The Magni gyroplane, while it is not claimed to be totally impervious to extreme pilot abuse of the flight parameters, is designed with all these factors addressed and compensated. Some of the issues are avoided by good aerodynamic airframe reactions. Some issues are addressed by the balance of the moments acting on the airframe to properly align the CG and rotor lift vector. Some issues are addressed through "harmony" of the various inertias. Some issues are addressed by harmonizing the gyroplane and controls reactions to the human capabilities of the pilot - including the accurate pilot reference of a stable airframe. And, last but not least, all of these issues are addressed through good pilot flight and knowledge training. For any gyroplane, whether as stable as a Magni or not, the best avoidance of PIO or PPO or any other related situations, is the full understanding and appreciation and avoidance of the factors involved.
Summary:
Personal preferences and perceptions on gyroplane stability will continue. The challenge and satisfaction of mastering control of a wild beast has attraction and alure for some. However, to many, the difficulties with mastering sometimes-dangerous quirks can make the risks not worth the allure. Even the pilot, who has attained a safe proficiency in less stable gyros, in windy conditions will likely tire from pilot workload - however automatic and unconscious that effort may be. In my personal opinion, having flown many breeds of this beast, I find it more comforting, enjoyable and reassuring, knowing that my "beast" is tamed - knowing that an unexpected villain won't suddenly appear.
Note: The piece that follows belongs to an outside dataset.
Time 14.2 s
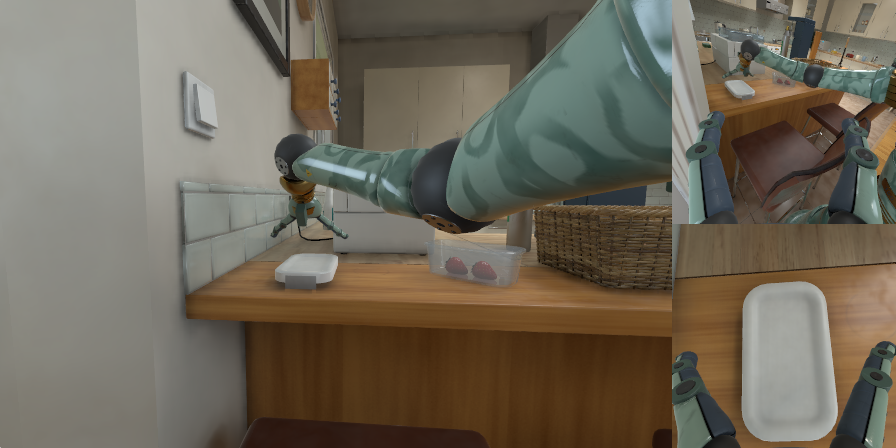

The precision and solidity of flying a truly stable aircraft, to me, far outweigh the thrill of unnecessary risk. The Magni gyroplane abundantly provides the many extremely enjoyable unique thrills of gyroplane flight without the worry and concerns that something as insidious as PIO or PPO might bite. And, the pure solid feel of the superbly stable Magni gyroplane, in even the gustiest of turbulent days, makes that enjoyment no longer restricted by concerns with the wind.
Greg Gremminger - Magni USA, L.L.C.